Silver sulfadiazine was first described in 1943 as the precipitate formed from reacting sodium sulfadiazine with silver nitrate in water, and rediscovered in the 1960s as a topical treatment for burns. It is on the World Health Organization's List of Essential Medicines. It is available as a generic medication. In 2022, it was the 279th most commonly prescribed medication in the United States, with more than 700,000 prescriptions.

== Medical uses ==
Tentative evidence has found other antibiotics to be more effective in the healing of superficial and partial thickness burn injuries; therefore, it is no longer generally recommended. A Cochrane review from 2013 found that most of the trials that met inclusion criteria for the review had methodological shortcomings and thus are of little use in assessing the efficacy of silver sulfadiazine in the healing of burn injuries. Another Cochrane systematic review from 2010 concluded, "There is insufficient evidence to establish whether silver-containing dressings or topical agents promote wound healing or prevent wound infection". Other reviews of the evidence have also concluded, "[the] quality of the trials was limited". Cochrane has raised concerns about delays in time to wound healing when SSD is used. In addition to concerns regarding delayed wound healing, silver sulfadiazine is associated pseudoeschar (a combination of the SSD and congealed exudate) development that makes reassessment of wound depth difficult, and requires daily reapplication. For this reason, application of silver sulfadiazine is not recommended for most burns due to altered wound appearance and the frequency of required dressing changes.

== Adverse effects ==
Application to large areas or to severe burns may lead to systemic absorption and lead to adverse effects similar to those of other sulfonamides. About 0.1 to 1.0% of people show hypersensitivity reactions such as rashes or erythema multiforme. This reaction is known from other sulfonamides including antibacterials, thiazide diuretics, and sulfonylurea antidiabetics; but data on the likelihood of cross-allergies are inconsistent.

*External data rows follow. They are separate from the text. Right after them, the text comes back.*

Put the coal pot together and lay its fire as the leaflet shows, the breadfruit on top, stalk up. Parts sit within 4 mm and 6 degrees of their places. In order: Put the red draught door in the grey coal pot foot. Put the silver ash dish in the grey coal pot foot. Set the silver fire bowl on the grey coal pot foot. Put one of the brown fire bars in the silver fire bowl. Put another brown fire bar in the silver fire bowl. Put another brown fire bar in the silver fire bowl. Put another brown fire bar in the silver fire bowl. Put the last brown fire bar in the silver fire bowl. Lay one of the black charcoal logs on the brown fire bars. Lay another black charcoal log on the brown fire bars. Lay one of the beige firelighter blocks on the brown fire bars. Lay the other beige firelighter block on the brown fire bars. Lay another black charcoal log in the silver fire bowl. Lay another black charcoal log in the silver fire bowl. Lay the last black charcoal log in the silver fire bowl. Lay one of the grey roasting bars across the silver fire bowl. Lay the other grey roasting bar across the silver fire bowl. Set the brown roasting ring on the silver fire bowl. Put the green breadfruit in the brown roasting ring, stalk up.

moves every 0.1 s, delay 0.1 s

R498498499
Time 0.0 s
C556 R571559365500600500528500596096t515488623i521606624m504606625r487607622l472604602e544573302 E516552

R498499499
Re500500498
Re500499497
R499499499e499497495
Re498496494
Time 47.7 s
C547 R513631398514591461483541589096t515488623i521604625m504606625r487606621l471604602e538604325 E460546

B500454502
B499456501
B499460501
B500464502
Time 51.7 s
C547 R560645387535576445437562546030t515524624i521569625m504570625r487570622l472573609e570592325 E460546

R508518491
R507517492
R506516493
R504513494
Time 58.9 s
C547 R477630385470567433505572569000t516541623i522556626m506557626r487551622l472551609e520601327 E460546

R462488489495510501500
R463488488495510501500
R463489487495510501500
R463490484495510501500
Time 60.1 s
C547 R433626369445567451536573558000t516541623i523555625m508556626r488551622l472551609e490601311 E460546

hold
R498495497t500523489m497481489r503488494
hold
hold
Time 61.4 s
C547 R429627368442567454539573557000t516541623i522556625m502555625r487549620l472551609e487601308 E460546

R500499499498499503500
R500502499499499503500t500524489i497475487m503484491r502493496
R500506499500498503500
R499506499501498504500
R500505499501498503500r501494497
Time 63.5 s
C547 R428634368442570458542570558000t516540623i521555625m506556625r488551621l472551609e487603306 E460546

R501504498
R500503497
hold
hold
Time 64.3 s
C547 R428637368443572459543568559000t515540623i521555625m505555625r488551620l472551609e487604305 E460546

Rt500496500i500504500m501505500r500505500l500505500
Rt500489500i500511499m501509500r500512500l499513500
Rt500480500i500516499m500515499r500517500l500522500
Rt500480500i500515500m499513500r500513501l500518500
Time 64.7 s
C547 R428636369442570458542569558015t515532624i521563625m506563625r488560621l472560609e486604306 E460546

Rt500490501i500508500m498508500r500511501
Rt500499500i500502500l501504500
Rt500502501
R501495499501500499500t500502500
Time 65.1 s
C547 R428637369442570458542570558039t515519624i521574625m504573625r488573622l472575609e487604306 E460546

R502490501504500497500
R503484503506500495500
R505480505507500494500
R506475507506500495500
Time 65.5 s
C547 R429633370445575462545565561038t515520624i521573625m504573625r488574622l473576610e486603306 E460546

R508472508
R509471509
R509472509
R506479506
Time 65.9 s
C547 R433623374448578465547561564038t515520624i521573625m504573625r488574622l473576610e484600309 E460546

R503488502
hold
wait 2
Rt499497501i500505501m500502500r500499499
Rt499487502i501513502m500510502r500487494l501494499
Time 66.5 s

Incorporation of the silver ions can lead to local argyria (discoloration of the skin), especially if the treated area is exposed to ultraviolet light. Generalised argyria with silver accumulation in kidneys, liver, and retina has only been found in association with excessive long-term use, or repeated use on severe and heavily inflamed burns. Possible consequences of generalised argyria include interstitial nephritis and anemia.

== Interactions ==
Proteases such as trypsin and clostridiopeptidase, which are contained in ointments used for the removal of dead skin on wounds, can be inhibited by silver ions if applied simultaneously. When silver sulfadiazine is absorbed in significant amounts, it can increase effects and side effects of some drugs such as vitamin K antagonists.

== Pharmacokinetics ==
The chemical is poorly soluble, and has only very limited penetration through intact skin. However, contact with body fluids produces free sulfadiazine which can then be systemically absorbed and distributed; it undergoes glucuronidation in the liver and is also excreted unaltered in urine. Only when applied to large-area (especially second- and third-degree) burns or other lesions is absorption into the body a problem.

== Brand names ==
Brand names include Silvadene (a genericized trademark), Silverex, Silverol, Silveleb, Silvazine, Flamazine, Thermazene, BurnHeal, Ebermine, Silvozin Tulle Dressing and SSD.